China's Restaurant Giants Hit the Brakes on Expansion

China's leading restaurant enterprises are abandoning aggressive growth strategies in favor of painful but necessary course corrections. At the 2026 China Catering Industry Festival, executives from 5 major food service companies shared how they are 'hitting the brakes, cutting losses, and starting over' to survive an increasingly unforgiving market.

The roundtable, hosted by Jiabin Business School founder Wu Ting, brought together heavyweights including Quanjude Group General Manager Zhou Yanlong, Shandong Kairi Commercial Group Chairman Zhao Xiaoguo, and Babi Food founder Liu Huiping. Their consensus: the era of growth-at-all-costs is over.

From 'Scale Big' to 'Choose Right'

The strategic pivot across China's $700+ billion food service industry reflects a fundamental shift in competitive dynamics. Companies that once measured success by store count and revenue growth are now focused on unit economics and business model refinement.

Key challenges driving this transformation include:

  • Shrinking growth dividends as consumer spending tightens across China
  • Narrower margins for error in an oversaturated market
  • Rising operational costs squeezing profitability at the store level
  • Intensified competition from new entrants and digital-native brands
  • Changing consumer preferences demanding higher value propositions

As one panelist framed it, the industry's core question has shifted from 'how fast can we grow' to 'are we making the right choices.'

Three Survival Playbooks Emerge

The discussion revealed 3 distinct strategic approaches that China's top restaurant brands are deploying. Each carries significant risk but reflects the urgency of the current environment.

Hitting the Brakes

Several chains are deliberately slowing expansion to focus on operational excellence. Rather than opening new locations, they are investing in optimizing existing stores, renegotiating leases, and improving per-store profitability. This approach prioritizes sustainable margins over top-line growth.

Cutting Losses

Other companies are taking a more aggressive approach — closing underperforming locations and exiting markets where they lack competitive advantage. Quanjude, the iconic 160-year-old Peking duck brand, has been notably transparent about its restructuring efforts under Zhou Yanlong's leadership.

Starting Over

The most radical strategy involves completely rebuilding business models from the ground up. Babi Food founder Liu Huiping discussed how some brands must abandon legacy approaches entirely when incremental optimization is insufficient.

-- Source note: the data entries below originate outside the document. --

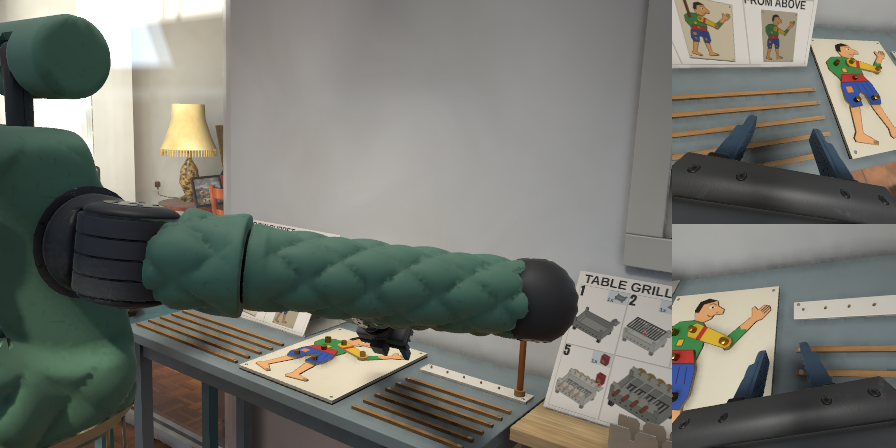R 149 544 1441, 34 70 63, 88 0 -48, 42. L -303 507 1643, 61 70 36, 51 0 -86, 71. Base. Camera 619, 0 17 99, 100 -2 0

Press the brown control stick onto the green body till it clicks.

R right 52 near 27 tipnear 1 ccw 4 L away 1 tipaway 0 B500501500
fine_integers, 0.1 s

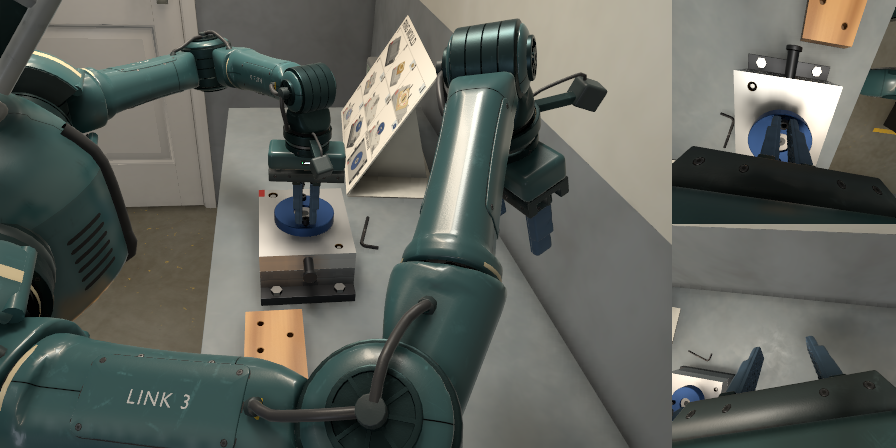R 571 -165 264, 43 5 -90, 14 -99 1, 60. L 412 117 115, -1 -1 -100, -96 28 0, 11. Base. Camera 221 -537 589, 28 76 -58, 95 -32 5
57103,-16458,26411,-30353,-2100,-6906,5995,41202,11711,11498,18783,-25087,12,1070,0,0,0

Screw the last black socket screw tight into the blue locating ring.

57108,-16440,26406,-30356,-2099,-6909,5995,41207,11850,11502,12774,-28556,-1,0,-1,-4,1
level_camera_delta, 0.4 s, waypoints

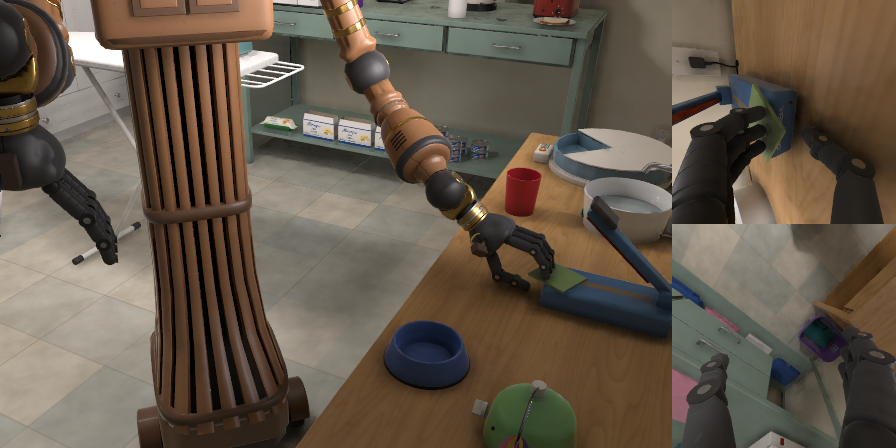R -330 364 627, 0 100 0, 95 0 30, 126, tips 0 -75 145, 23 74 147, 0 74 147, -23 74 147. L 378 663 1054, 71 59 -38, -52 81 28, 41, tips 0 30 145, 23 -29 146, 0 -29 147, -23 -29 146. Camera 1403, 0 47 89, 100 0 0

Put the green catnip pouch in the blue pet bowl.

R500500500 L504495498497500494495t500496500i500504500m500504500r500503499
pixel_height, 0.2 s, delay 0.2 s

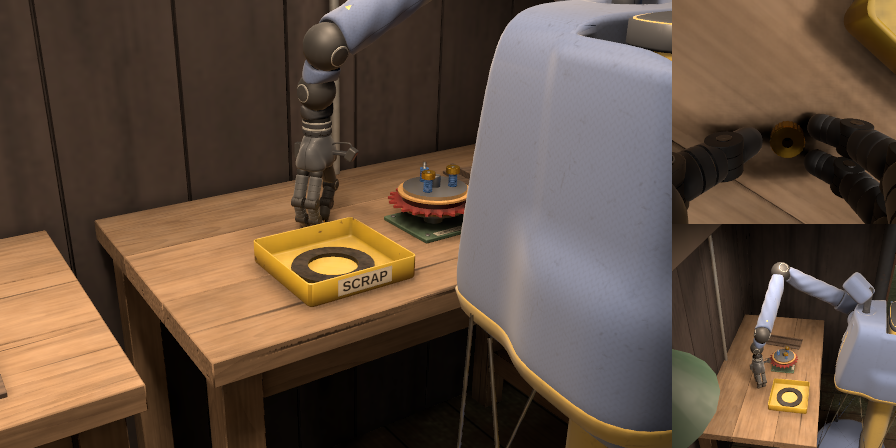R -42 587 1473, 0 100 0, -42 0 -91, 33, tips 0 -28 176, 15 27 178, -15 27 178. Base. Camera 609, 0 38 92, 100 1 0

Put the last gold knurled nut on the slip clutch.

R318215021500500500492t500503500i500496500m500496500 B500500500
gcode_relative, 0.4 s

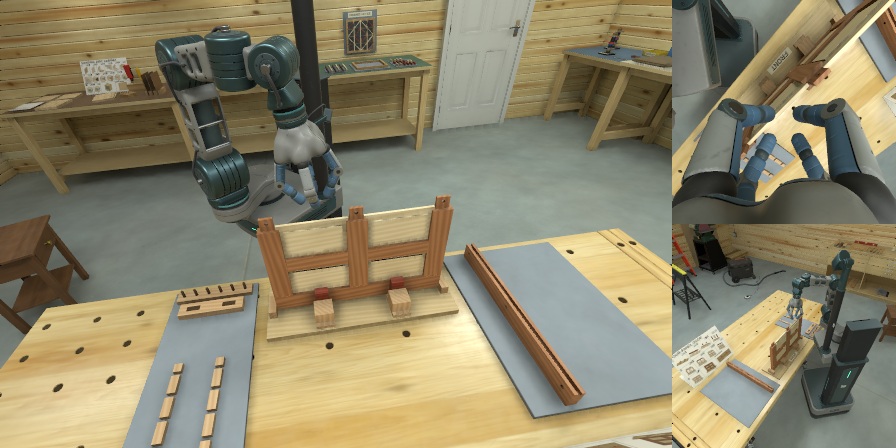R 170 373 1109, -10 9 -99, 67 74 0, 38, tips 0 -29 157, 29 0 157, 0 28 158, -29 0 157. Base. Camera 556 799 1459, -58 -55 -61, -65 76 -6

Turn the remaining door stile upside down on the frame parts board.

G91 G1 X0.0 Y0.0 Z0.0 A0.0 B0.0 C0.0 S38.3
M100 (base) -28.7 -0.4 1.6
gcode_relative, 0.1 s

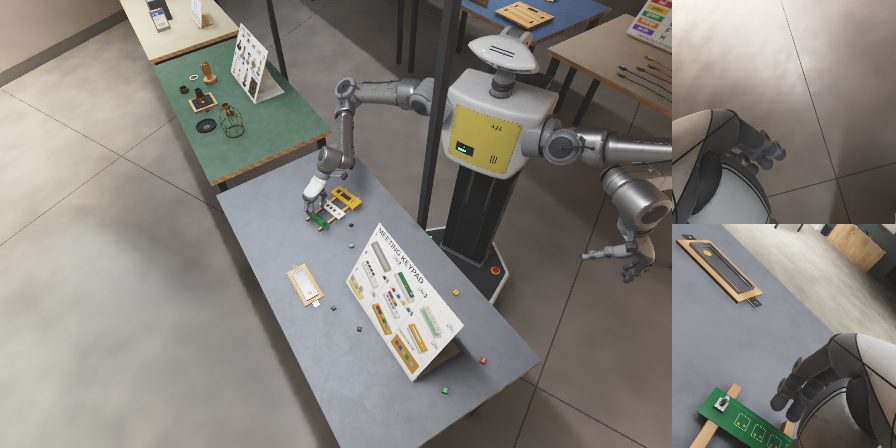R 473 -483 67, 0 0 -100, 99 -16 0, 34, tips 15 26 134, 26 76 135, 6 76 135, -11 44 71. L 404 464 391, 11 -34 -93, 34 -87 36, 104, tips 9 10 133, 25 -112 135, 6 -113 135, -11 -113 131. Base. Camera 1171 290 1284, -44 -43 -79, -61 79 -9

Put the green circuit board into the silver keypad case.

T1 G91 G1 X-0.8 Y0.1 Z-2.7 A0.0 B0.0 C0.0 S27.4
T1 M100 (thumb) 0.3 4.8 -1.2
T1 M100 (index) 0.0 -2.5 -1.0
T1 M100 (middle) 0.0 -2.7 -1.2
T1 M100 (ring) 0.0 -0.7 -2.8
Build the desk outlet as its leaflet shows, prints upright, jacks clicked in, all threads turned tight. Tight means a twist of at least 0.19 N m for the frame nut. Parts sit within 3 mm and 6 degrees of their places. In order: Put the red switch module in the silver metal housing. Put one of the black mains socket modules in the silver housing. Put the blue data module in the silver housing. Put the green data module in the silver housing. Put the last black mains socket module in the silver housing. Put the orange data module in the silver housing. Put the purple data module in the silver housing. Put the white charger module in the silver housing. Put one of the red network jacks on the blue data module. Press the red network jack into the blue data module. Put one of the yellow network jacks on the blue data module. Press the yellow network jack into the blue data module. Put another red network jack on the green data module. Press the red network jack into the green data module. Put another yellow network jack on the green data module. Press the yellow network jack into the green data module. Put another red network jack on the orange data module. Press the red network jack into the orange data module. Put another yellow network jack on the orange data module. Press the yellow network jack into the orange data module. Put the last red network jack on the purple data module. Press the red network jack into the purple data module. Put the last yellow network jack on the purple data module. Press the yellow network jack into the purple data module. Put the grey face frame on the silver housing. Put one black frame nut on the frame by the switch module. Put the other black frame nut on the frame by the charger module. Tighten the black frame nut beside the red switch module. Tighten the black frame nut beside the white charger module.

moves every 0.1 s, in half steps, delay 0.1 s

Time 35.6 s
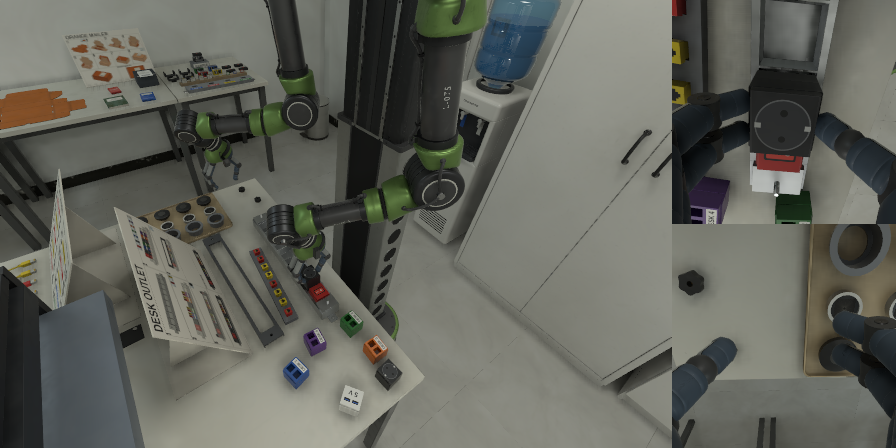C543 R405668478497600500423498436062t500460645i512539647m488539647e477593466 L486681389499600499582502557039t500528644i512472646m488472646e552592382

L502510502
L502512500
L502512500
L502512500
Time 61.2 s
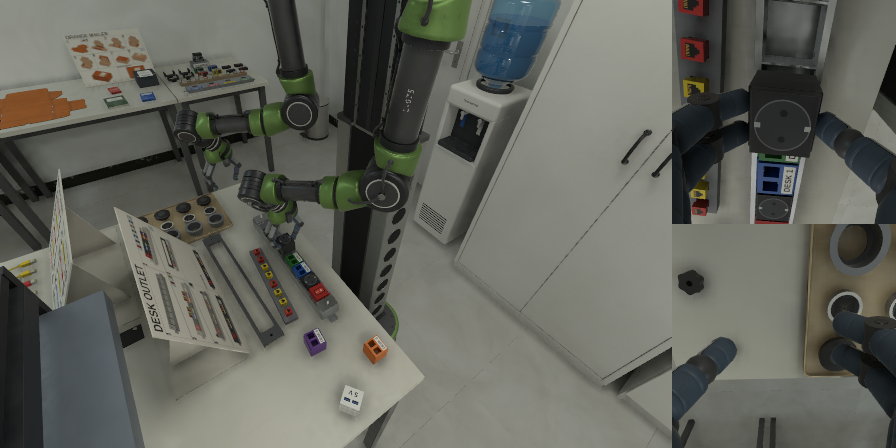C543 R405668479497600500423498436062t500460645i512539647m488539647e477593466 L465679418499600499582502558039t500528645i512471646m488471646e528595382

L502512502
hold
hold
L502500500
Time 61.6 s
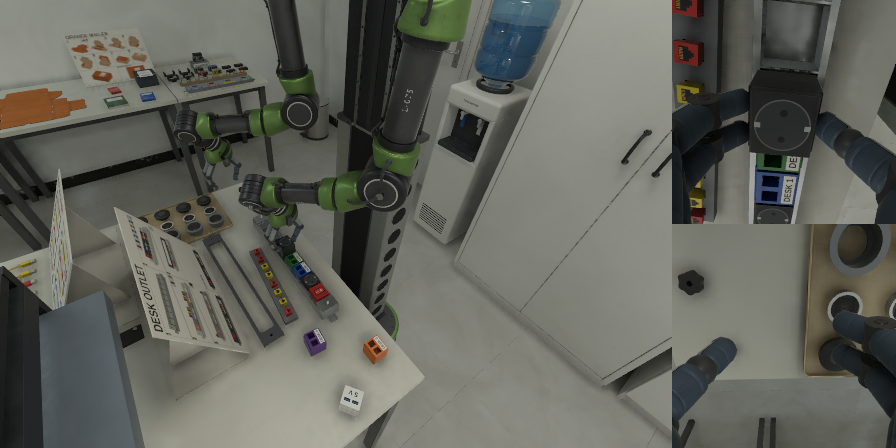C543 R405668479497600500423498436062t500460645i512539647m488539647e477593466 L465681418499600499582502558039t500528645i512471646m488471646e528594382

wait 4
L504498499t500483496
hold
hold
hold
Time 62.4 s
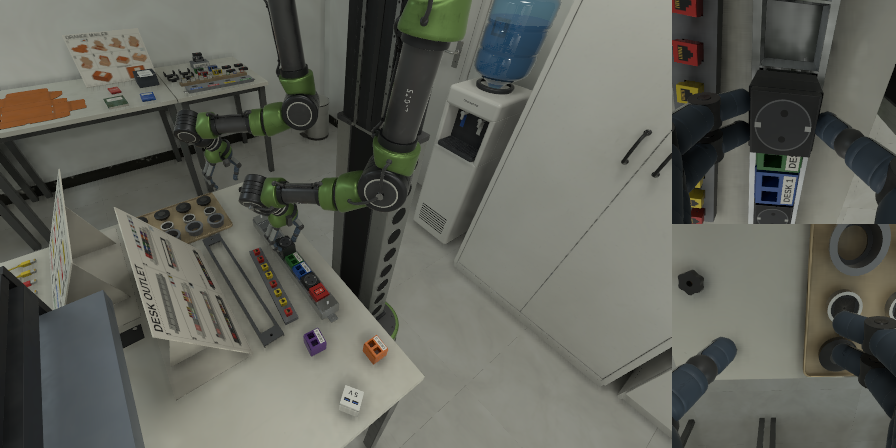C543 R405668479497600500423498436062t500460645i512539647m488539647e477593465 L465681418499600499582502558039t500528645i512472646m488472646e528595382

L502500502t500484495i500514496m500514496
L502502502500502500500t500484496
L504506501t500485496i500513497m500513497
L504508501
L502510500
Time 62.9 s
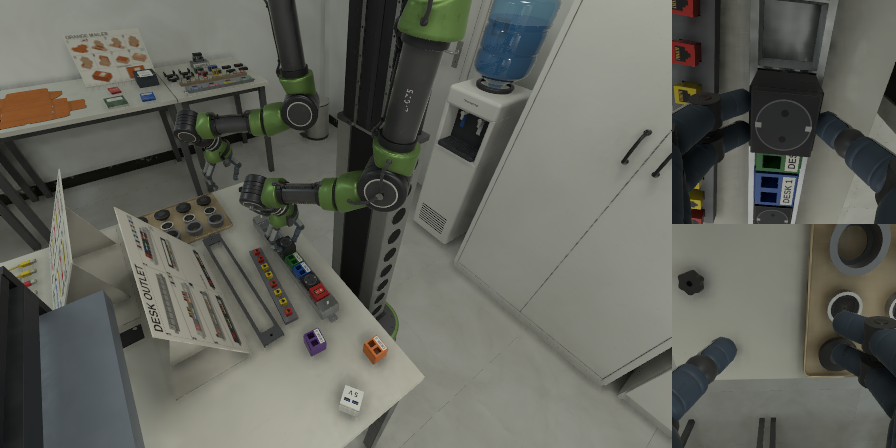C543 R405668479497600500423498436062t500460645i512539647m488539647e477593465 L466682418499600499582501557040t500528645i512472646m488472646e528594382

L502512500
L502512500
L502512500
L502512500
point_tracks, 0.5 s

Technology's Role in the Reset

The presence of Beijing Shitongda Technology Development Co. at the roundtable underscored technology's growing importance in restaurant operations. Data-driven decision-making, supply chain optimization, and digital ordering systems are becoming essential tools for the industry's restructuring.

Restaurant chains that previously invested in rapid physical expansion are now redirecting capital toward tech infrastructure — from AI-powered demand forecasting to automated kitchen systems that reduce labor costs and improve consistency.

What This Means for Global Food Service

China's restaurant industry restructuring offers a preview of trends likely to affect food service companies worldwide. The shift from growth-oriented metrics to profitability-focused strategies mirrors patterns already emerging among U.S. and European quick-service chains facing similar margin pressures.

For Western companies operating in or sourcing from China, the consolidation wave creates both risks and opportunities. Weaker players exiting the market could open space for partnerships, while surviving Chinese brands may emerge as stronger international competitors.

The message from Beijing is clear: in 2025's restaurant industry, survival belongs not to the biggest, but to the most disciplined.